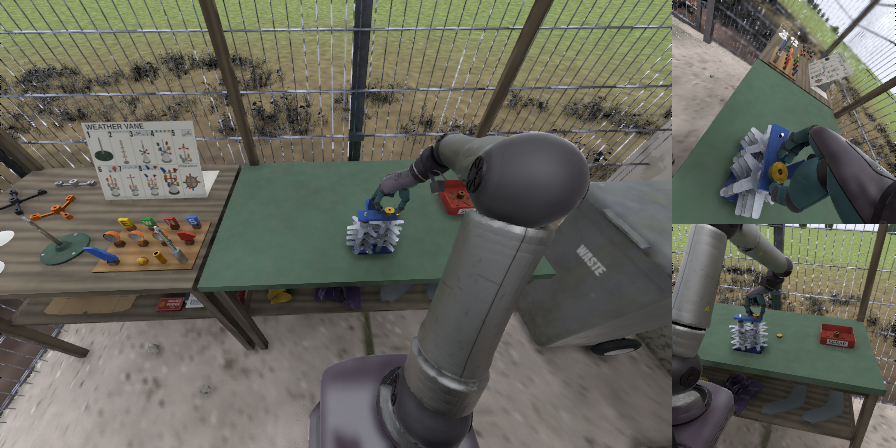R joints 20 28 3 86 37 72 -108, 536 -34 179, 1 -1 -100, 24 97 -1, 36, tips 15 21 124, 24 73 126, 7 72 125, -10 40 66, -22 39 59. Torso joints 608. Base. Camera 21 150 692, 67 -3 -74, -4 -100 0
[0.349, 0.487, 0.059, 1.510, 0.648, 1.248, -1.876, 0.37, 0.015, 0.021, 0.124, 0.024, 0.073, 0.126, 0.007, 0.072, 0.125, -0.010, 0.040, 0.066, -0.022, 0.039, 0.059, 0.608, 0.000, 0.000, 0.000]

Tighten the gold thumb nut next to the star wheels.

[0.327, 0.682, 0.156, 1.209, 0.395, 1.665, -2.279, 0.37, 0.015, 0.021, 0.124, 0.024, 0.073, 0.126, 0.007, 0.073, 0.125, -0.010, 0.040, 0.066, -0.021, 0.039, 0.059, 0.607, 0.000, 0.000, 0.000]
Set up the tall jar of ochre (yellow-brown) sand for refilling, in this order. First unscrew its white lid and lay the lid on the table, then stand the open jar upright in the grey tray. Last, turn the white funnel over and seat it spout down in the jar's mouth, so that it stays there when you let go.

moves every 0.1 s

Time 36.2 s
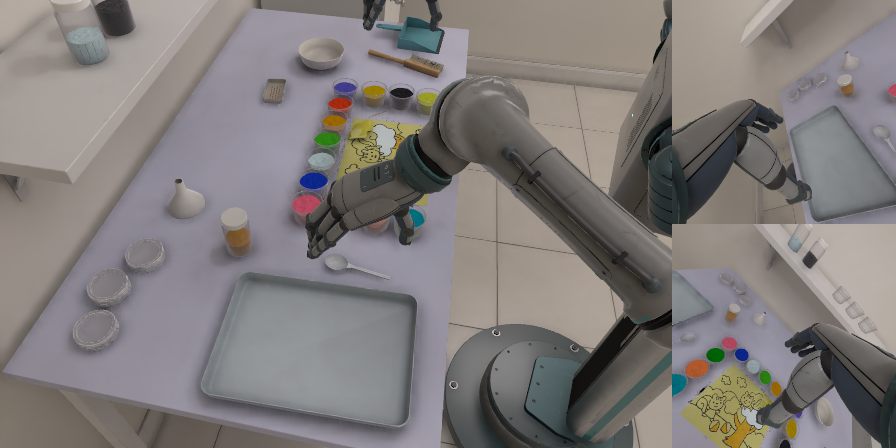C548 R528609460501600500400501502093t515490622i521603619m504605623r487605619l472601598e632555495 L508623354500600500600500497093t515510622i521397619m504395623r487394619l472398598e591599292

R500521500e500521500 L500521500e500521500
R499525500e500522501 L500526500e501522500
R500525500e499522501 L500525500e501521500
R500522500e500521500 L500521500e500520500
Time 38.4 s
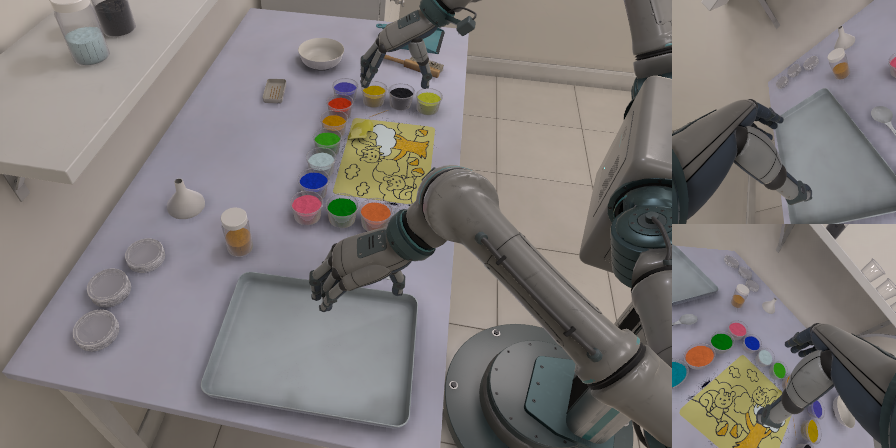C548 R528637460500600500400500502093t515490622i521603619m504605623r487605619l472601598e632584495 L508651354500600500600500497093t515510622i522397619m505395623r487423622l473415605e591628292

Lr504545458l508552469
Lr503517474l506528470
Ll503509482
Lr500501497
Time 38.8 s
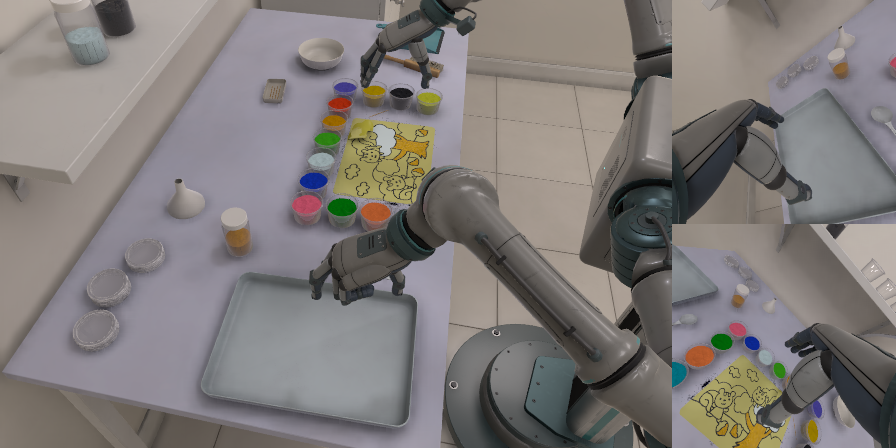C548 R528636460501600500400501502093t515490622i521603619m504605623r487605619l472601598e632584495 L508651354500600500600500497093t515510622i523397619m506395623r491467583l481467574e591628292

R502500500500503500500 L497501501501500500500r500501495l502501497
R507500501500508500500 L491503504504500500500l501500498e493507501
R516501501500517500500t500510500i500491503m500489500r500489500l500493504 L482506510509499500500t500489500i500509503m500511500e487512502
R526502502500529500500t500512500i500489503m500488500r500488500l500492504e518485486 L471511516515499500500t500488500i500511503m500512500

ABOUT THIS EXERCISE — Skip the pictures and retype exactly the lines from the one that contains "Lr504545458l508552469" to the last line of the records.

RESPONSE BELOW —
Lr504545458l508552469
Lr503517474l506528470
Ll503509482
Lr500501497
Time 38.8 s
C548 R528636460501600500400501502093t515490622i521603619m504605623r487605619l472601598e632584495 L508651354500600500600500497093t515510622i523397619m506395623r491467583l481467574e591628292

R502500500500503500500 L497501501501500500500r500501495l502501497
R507500501500508500500 L491503504504500500500l501500498e493507501
R516501501500517500500t500510500i500491503m500489500r500489500l500493504 L482506510509499500500t500489500i500509503m500511500e487512502
R526502502500529500500t500512500i500489503m500488500r500488500l500492504e518485486 L471511516515499500500t500488500i500511503m500512500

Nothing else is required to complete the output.